2012-11-08 — Added a page with other text tools in order to make them publicly available.
2012-11-07 — Uploaded version 1.2.4. Added a list of “Whirlall” words, which was brought to my attention while reading The Psychology of Adaptation To Absurdity by Fisher and Fisher (1993). Added a system that strips out everything that is not an alpha character, then determines the percentage of Vowels (and Vowels + Y) along with Consonants (and Consonants + Y).
2012-11-02 — Uploaded version 1.2.3. RIOT Scan now calculates 8 more categories for Whissell’s DAL. I cleaned up the code majorly for tracking and processing for all of the ANEW systems and the WDAL system. Cleaner code, *slightly* more efficient now.
2012-11-02 — Uploaded version 1.2.2. Added Male and Female subject norms for Bradley & Lang’s (1999) ANEW system.
2012-11-02 — Uploaded version 1.2.1. Added Bradley & Lang’s (1999) Affective Norms for English Words system. The current version applies the norms from ALL subjects. Separate coding systems for Female and Male norms will be added in the very near future. I also tweaked the scoring for Whissell’s DAL such that it is more precise.
2012-11-01 — Uploaded version 1.2.0. Contains an early working version of the Whissell Dictionary of Affect in Language. Currently calculates means, but currently only calculates Pleasantness, Activation, and Imagery based upon Whissell’s listed norms.
2012-09-03 — Uploaded version 1.1.7. Added the Dolch Sight Words coding scheme. Added a self-constructed list of 300+ onomatopoeia words.

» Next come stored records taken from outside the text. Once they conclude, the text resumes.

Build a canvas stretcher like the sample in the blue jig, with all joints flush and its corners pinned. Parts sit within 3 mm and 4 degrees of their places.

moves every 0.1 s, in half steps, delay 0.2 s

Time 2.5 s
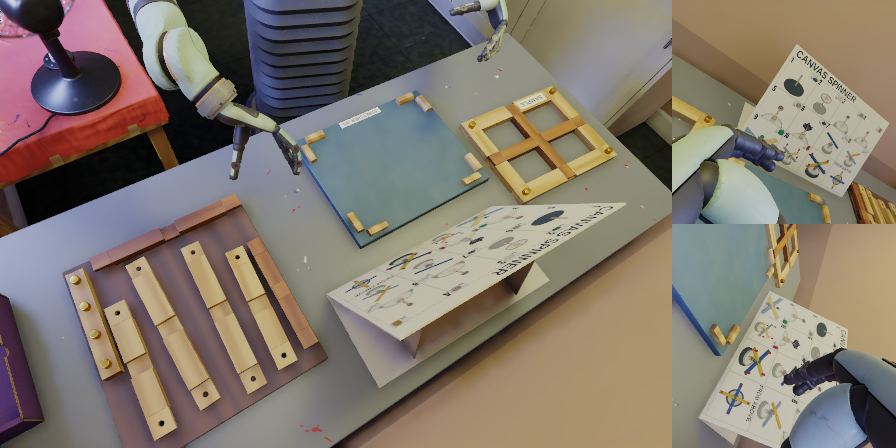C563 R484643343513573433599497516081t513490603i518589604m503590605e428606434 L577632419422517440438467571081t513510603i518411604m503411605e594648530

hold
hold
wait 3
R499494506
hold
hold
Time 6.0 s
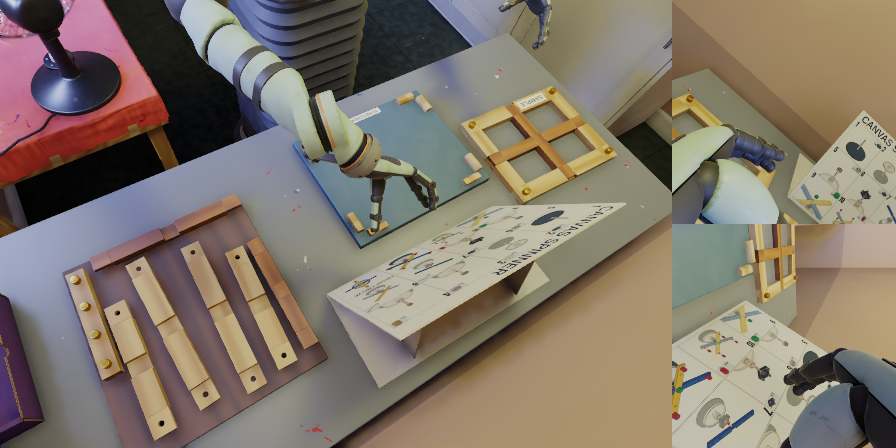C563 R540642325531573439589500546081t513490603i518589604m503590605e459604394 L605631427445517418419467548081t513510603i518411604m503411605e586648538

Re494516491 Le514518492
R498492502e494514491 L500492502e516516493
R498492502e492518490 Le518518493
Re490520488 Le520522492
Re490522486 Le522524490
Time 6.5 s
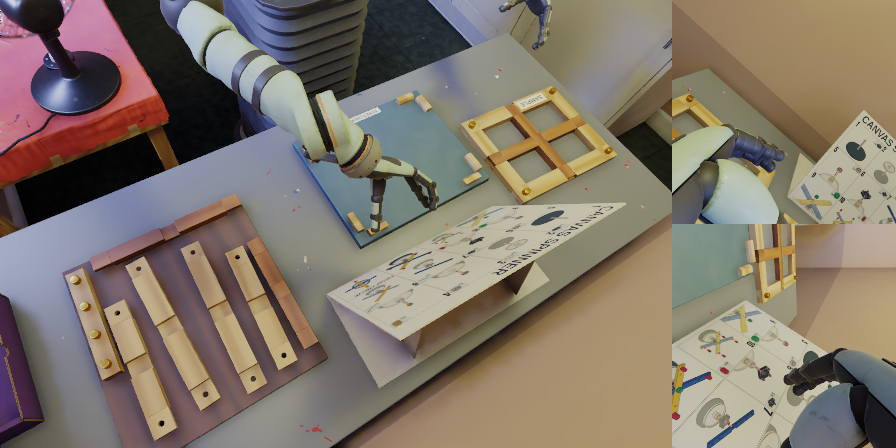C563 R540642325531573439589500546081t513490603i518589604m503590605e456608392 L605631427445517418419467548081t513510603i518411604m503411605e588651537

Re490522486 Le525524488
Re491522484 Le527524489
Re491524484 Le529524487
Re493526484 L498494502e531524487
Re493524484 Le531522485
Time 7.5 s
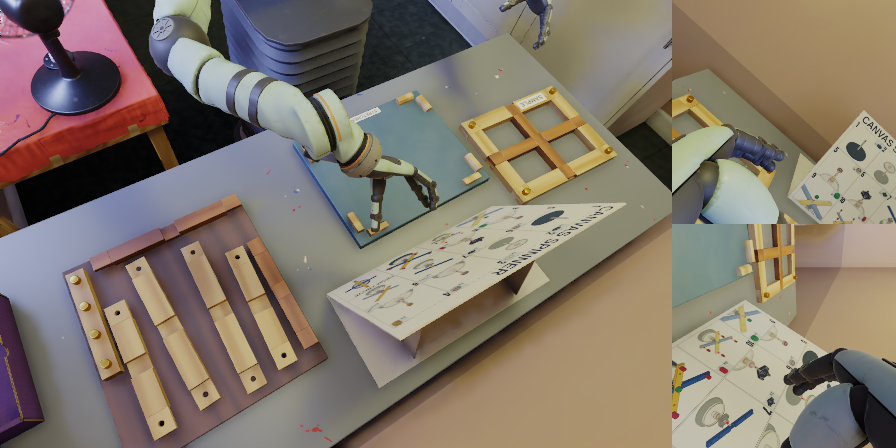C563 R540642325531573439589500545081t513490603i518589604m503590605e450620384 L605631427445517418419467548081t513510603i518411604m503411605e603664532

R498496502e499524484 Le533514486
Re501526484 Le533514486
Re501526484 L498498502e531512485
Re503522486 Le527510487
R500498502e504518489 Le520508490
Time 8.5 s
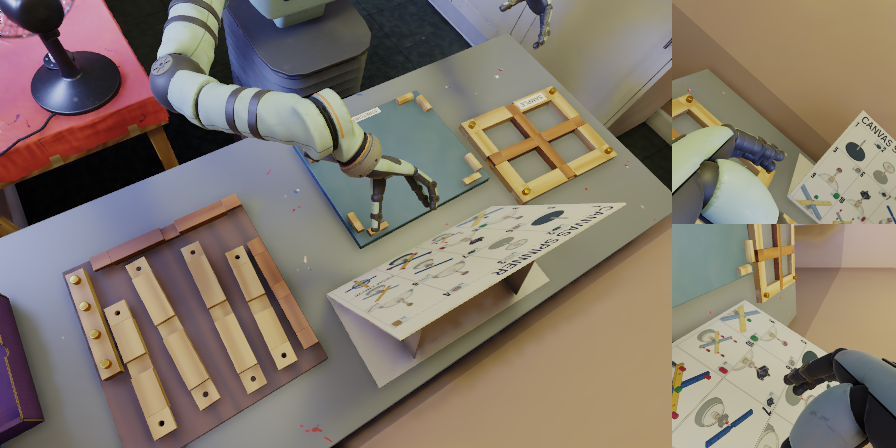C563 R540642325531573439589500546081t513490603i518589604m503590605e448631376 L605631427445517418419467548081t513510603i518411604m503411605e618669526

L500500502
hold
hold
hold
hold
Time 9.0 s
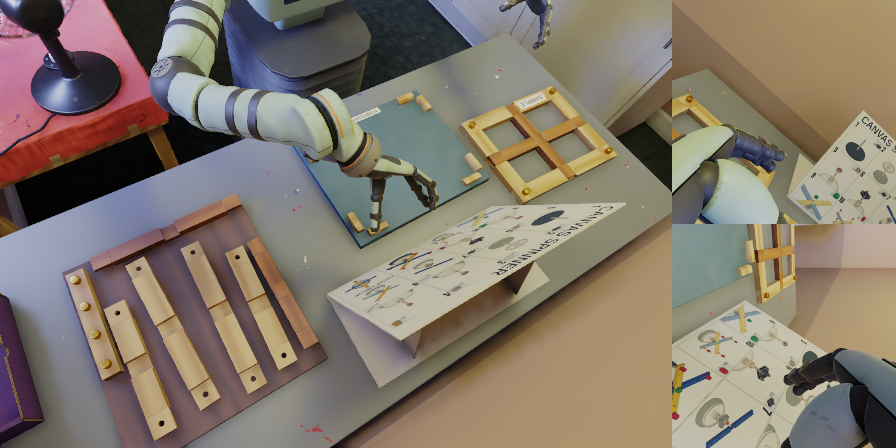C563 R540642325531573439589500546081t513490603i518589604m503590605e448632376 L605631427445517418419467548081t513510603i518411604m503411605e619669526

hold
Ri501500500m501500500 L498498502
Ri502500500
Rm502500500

2012-08-31 — Uploaded version 1.1.6. Added a “cancel” button so that progress may be halted while processing, preventing the need to close and restart the application if a cancellation is desired. Made structural tweaks to the content coding engine for (very minor) efficiency gains, as well as to make it easier to add dictionaries in the future.
2012-08-31 — Uploaded version 1.1.5. Added the Financial Sentiment Dictionary coding scheme.
2012-08-31 — Uploaded version 1.1.4. A number of optimizations implemented. Changed checkboxes to checkedlistbox for ease of adding coding schemes in the future. Added citation output when text analysis is executed. Other minor and not-so-minor tweaks to the content coding system in order to make it more efficient.
2012-08-30 — Uploaded version 1.1.3. Fixed a broken word for the Body Type system under the “Transparency” category.
2012-08-30 — Uploaded version 1.1.2. Added “processing time” to the output. Keeps track of how long each file takes to process through RIOT Scan. Helpful for debugging and user estimation of the time it takes to do different things based upon file size. Additionally, added a function to disable the content coding checkbox if no coding schemes are selected. This is for the sake of efficiency (multiple conditionals will not be executed now due to content coding, but no schemes, being selected).
2012-08-29 — Uploaded version 1.1.1. Added an English Prime violations dictionary. The ability to select which scoring systems you would like to use has also been added.
2012-08-28 — Uploaded version 1.1.0. A number of parsing anomalies were fixed (non-default characters are now converted to default). Added content coding systems.